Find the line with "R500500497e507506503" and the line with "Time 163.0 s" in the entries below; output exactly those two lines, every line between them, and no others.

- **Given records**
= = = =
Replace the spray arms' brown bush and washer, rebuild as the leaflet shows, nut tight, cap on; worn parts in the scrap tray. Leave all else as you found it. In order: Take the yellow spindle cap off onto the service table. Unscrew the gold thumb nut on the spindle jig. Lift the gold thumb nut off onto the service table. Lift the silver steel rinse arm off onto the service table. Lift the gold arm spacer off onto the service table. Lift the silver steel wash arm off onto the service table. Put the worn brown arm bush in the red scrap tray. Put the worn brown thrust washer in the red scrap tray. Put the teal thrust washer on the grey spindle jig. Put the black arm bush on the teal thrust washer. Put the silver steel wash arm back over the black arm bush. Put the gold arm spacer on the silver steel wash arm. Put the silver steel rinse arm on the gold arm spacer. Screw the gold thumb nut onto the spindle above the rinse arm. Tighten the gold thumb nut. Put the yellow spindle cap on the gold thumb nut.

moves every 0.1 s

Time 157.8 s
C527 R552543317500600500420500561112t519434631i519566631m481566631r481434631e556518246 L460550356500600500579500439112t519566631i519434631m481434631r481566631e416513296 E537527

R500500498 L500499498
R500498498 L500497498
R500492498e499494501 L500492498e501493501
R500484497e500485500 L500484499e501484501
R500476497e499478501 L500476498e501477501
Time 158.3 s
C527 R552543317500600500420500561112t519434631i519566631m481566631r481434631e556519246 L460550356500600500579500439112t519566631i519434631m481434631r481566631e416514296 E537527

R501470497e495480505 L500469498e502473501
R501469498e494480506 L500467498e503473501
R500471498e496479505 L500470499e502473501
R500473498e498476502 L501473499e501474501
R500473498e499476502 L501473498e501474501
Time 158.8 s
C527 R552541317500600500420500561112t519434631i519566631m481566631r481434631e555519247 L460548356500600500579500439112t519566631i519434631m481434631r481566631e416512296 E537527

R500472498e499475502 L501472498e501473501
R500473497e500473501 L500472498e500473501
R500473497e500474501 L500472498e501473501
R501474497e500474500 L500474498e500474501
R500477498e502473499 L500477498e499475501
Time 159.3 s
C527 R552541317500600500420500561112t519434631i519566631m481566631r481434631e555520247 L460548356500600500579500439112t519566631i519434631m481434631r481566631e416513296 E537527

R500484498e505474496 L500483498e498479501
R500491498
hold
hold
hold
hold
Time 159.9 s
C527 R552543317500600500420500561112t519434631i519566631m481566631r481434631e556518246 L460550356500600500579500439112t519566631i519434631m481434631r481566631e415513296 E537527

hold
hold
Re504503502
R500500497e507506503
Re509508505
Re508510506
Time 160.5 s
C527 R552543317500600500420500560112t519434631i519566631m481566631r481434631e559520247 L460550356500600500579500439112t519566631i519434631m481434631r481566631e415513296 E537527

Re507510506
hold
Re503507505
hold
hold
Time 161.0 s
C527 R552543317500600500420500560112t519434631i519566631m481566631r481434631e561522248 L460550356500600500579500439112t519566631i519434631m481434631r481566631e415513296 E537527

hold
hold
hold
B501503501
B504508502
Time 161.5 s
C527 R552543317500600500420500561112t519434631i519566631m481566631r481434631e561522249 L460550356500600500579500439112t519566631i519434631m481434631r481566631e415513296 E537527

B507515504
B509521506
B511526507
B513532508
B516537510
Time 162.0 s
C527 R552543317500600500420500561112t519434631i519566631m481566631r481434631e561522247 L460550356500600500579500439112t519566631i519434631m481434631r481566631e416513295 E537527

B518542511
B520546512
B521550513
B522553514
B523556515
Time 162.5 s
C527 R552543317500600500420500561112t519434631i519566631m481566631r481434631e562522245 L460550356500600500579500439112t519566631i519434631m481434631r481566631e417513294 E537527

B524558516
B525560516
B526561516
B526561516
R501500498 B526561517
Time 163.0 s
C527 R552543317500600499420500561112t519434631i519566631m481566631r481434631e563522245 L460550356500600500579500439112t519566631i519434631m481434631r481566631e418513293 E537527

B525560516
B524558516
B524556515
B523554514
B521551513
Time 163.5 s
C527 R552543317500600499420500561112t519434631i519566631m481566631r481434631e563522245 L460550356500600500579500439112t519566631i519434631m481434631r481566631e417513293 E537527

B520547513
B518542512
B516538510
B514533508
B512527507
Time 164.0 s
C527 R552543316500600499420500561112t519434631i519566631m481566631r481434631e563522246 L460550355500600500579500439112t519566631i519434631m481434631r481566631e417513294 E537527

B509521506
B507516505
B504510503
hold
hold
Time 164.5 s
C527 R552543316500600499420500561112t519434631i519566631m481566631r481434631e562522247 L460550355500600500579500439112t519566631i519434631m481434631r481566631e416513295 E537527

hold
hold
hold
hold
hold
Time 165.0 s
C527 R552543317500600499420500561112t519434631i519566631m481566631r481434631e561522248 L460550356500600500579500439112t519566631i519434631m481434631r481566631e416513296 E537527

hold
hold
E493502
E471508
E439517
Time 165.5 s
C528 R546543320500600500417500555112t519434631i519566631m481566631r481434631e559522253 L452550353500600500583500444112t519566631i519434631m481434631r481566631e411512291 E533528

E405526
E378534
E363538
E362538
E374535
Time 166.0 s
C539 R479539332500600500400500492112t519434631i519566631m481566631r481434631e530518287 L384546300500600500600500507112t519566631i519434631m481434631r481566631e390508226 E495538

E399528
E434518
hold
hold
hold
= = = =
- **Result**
R500500497e507506503
Re509508505
Re508510506
Time 160.5 s
C527 R552543317500600500420500560112t519434631i519566631m481566631r481434631e559520247 L460550356500600500579500439112t519566631i519434631m481434631r481566631e415513296 E537527

Re507510506
hold
Re503507505
hold
hold
Time 161.0 s
C527 R552543317500600500420500560112t519434631i519566631m481566631r481434631e561522248 L460550356500600500579500439112t519566631i519434631m481434631r481566631e415513296 E537527

hold
hold
hold
B501503501
B504508502
Time 161.5 s
C527 R552543317500600500420500561112t519434631i519566631m481566631r481434631e561522249 L460550356500600500579500439112t519566631i519434631m481434631r481566631e415513296 E537527

B507515504
B509521506
B511526507
B513532508
B516537510
Time 162.0 s
C527 R552543317500600500420500561112t519434631i519566631m481566631r481434631e561522247 L460550356500600500579500439112t519566631i519434631m481434631r481566631e416513295 E537527

B518542511
B520546512
B521550513
B522553514
B523556515
Time 162.5 s
C527 R552543317500600500420500561112t519434631i519566631m481566631r481434631e562522245 L460550356500600500579500439112t519566631i519434631m481434631r481566631e417513294 E537527

B524558516
B525560516
B526561516
B526561516
R501500498 B526561517
Time 163.0 s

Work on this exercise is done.